Ramp up slow & steady

Don’t procure a new IP address and start sending en masse. We rotate IPs into our test pool and warm them up very gradually, before making them available to our customers.

DKIM

As mentioned above, enable this! All servers will check this.

SPF & DMARC

You need to enable Sender Policy Framework (SPF), and it’s also helpful to enable DMARC if your provider supports it.

TLS

Support at least TLS 1.2+. TLS 1.1 and below are deprecated, if you want to work with all email servers ever, you can enable them - but at some point we all need to stop this.

Feedback Loops (FBLs)

Feedback Loops are a mechanism to give email providers and large senders a notification when a message is marked as spam by end users. You need to register for them, and then handle any reports or complaints that you receive through the FBL.

No dedicated IPs

Unless you’re sending 250k+ emails/month, from one domain, in a consistent pattern, having a dedicated IP address will hurt your deliverability. This is because your volume will be too low to build a good reputation.

Most email providers will offer dedicated IPs at a very high price - it’s rarely worth it.

Help your users

There are a bunch of things our users can do to help with their specific emails, things like link shorteners, html emails with only images, blocklisted domains in the email content etc. can trip spam filters.
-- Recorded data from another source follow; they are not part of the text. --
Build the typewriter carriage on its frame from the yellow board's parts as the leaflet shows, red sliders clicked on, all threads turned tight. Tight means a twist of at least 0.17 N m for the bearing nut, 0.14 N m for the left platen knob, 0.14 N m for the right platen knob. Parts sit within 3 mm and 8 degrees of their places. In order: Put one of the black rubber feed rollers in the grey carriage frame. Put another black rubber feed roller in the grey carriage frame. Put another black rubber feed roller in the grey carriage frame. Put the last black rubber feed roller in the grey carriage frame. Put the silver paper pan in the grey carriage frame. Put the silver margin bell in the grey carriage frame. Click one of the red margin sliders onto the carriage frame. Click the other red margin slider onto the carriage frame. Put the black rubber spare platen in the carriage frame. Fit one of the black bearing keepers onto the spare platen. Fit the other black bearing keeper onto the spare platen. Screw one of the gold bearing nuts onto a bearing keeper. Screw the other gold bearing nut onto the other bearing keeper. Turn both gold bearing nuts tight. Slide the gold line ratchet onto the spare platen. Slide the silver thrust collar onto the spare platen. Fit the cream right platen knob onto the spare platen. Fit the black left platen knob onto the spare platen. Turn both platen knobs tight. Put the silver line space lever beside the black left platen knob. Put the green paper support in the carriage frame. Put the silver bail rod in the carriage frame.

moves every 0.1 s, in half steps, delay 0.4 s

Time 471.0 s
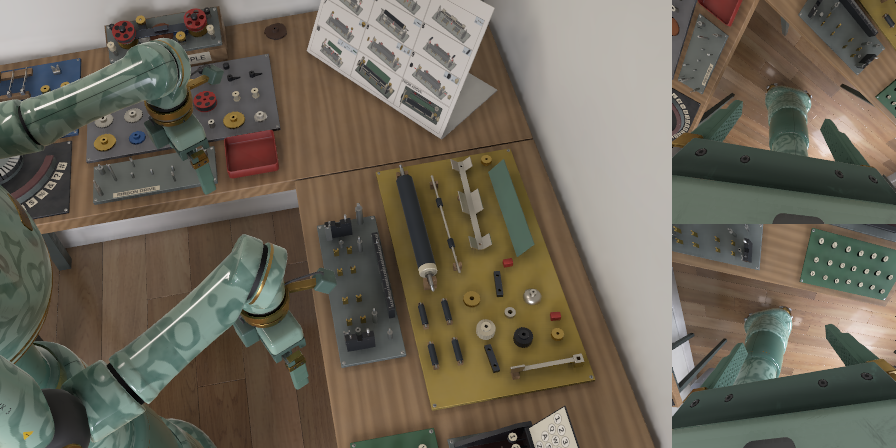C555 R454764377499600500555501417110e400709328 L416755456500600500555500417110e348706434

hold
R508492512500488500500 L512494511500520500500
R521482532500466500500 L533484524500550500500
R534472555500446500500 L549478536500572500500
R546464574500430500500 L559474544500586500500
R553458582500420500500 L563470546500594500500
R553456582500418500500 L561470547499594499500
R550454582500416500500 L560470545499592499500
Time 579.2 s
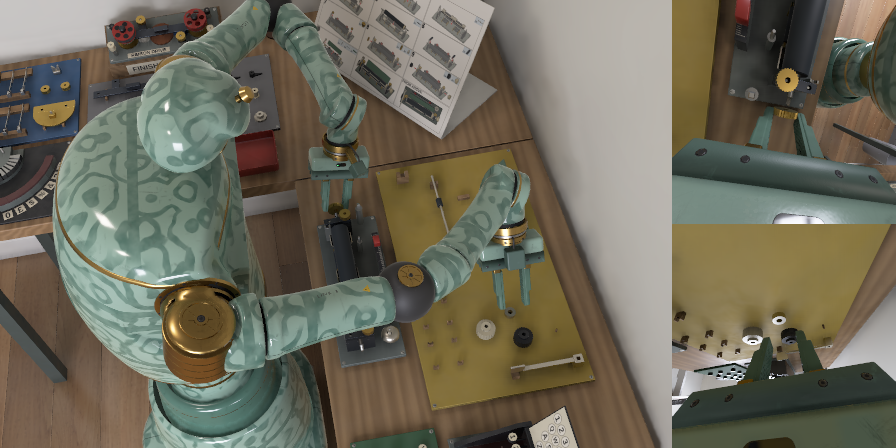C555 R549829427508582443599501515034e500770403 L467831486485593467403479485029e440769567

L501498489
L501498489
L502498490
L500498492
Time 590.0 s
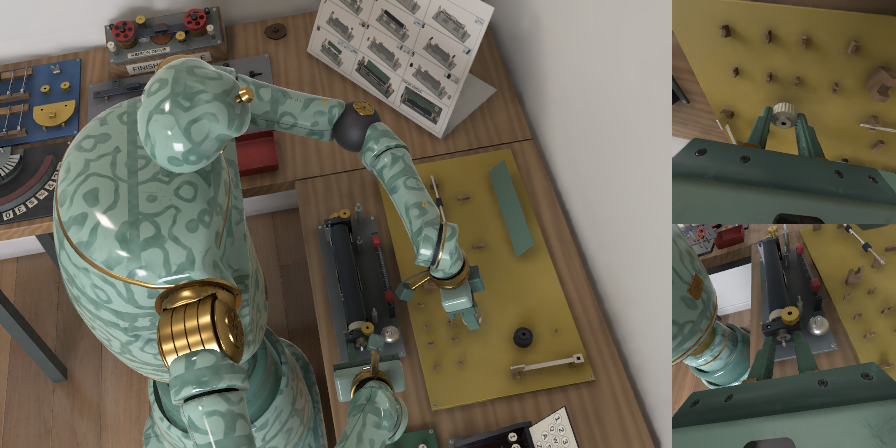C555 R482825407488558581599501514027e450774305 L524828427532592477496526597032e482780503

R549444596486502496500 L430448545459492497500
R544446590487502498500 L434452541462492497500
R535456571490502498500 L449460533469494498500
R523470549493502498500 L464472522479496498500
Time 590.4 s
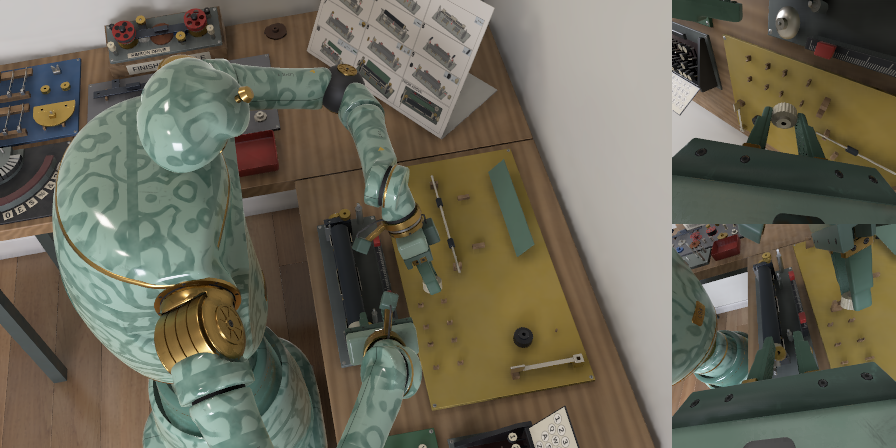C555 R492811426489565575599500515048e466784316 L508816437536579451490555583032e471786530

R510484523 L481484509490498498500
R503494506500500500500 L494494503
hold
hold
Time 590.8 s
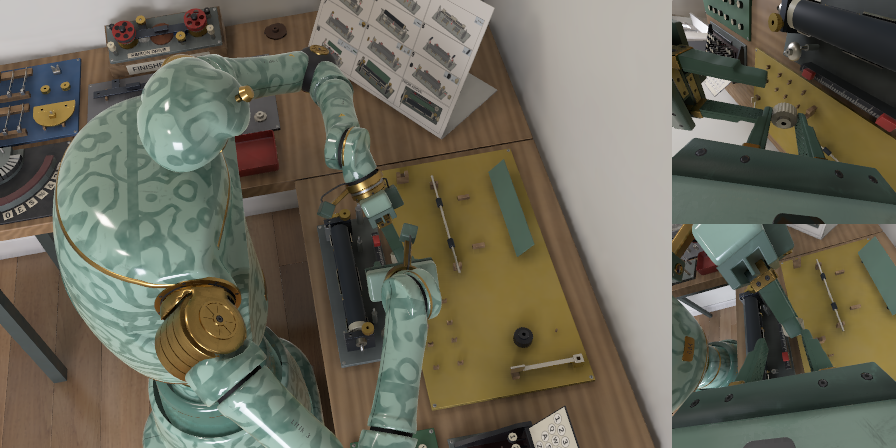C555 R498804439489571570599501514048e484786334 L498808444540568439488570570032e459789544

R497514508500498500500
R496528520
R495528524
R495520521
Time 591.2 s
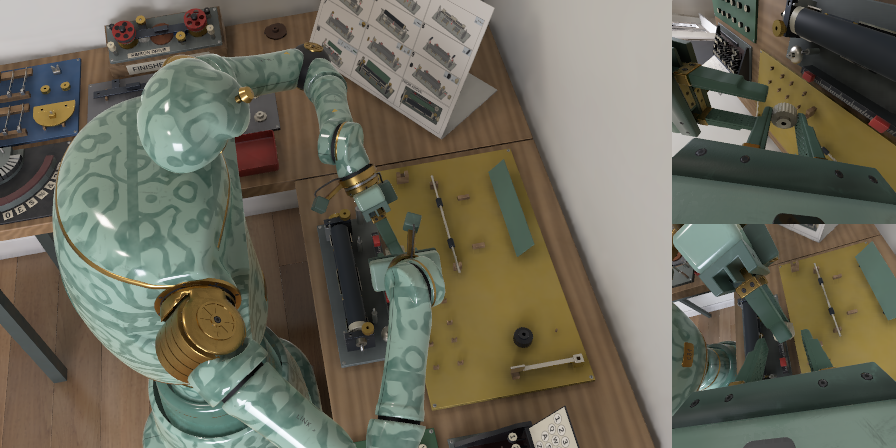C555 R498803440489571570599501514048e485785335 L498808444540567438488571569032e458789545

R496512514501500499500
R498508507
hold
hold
We actively review our outgoing spam scores and contact our users if we can help them improve.

3. Monitor everything

We run monitoring and anomaly detection on our systems, automatically searching for things like:

  • Outgoing email spikes from specific domains
  • High spam detection rates or increasing Rspamd scores
  • High 4xx and 5xx SMTP responses
  • Blocklist SMTP responses
  • Long “time to inbox” times for 3x main providers (published on our landing page)

Additionally we manually review accounts regularly and monitor external blocklists and deliverability ratings for our IPs and domains. There are even some whitelists out there to get your IP on, which can help.

Wrap up

As you can see there’s quite a lot here, and this is by no means an exhaustive list of all the techniques required to get emails delivered.